There’s a reason why men wear men’s clothes and women wear women’s clothes, and why they are generally so different.  OK, I know women have been wearing trousers for decades but they’re usually a femme version of the male equivalent – and I’m not talking about unisex clothes like jeans and t-shirts.

Not talking about them? Why not? Since they contradict that silly claim.

 

I’m talking about basic clothes norms that depict which gender is wearing them, even in the modern world.  Stereotypically, men wear trousers and women wear dresses and skirts.  That’s the ‘norm’ and it’s more than that – it’s a uniform.

Or, to put it another way, it’s an arbitrary custom, one that enforces a needless and oppressive gender binary, which is one reason to flout it.

But that’s not what Katie Glover is after. Quite the opposite.

When you get out of bed in the morning the most important thing you have to do all day is tell the world what your gender is, because from that, everything else flows.  You may think that your job is to be an office supervisor or a stockbroker or police officer but these are all human constructs.  Deep down your real job is to reproduce, and showing other humans your gender is the first step on that path.

Hoo-boy – evo psych in aid of enforcing the gender system yet again. No, my real job is whatever I decide it is, using my own brain and ideas and wants. Telling the world what my gender is is not even on my list of things to do, let alone at the top of it.

So, to help make it plain for anyone to see which gender you are, you put on a uniform.  Men put on trousers and have men’s haircuts, and women put on dresses and skirts, feminine tops and tights and women’s shoes to show their femininity and declare to the world that they are female.

They have women’s hair-dos and they put use cosmetics to make themselves look nicer and more presentable and to reinforce the female uniform a bit more.

So, when some people come along and want equal clothing rights, that upsets the apple cart a bit.

Male-to-female transgender people rely on props like clothes, shoes, make-up and hairstyles to create the gender identity they want to portray to the world because most of the time their bodies alone are unable to do that.  There are a few lucky ones who don’t have to do a thing to put across a female persona, but most trans women have to work hard at it.

Or not. They can just decide they don’t need to “put across a female persona” any more than they need to be visibly religious or political or of X nationality. We’re not walking advertising posters, we don’t need to be visibly anything in particular. That’s not a genuine need. It may be a desire, but it’s not a need.

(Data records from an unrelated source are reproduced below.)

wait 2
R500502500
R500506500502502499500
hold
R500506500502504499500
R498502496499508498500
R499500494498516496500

The danger for trans women is that if wearing what are traditionally women’s clothes becomes the norm for men too, then trans women will no longer be able to rely on these props to help them display a female gender identity – and for many, that could be a serious problem.

Of course it will take time – a long, long time even – for things to change to the extent where men wearing skirts and girly stuff will be totally acceptable.

But trans people should be aware that well-known faces like Jaden Smith are starting to encroach on our territory.  They’re starting to wear the trans uniform without actually stating that they are transgender, and they’re claiming it for themselves under the guise of gender-neutral fashion. All of which begs the question: where does that leave us?

So there you have it. We have to continue to enforce the arbitrary customs of the gender binary because men wearing “skirts and girly stuff” is what Glover so stunningly calls “our territory.”

It could hardly be more reactionary.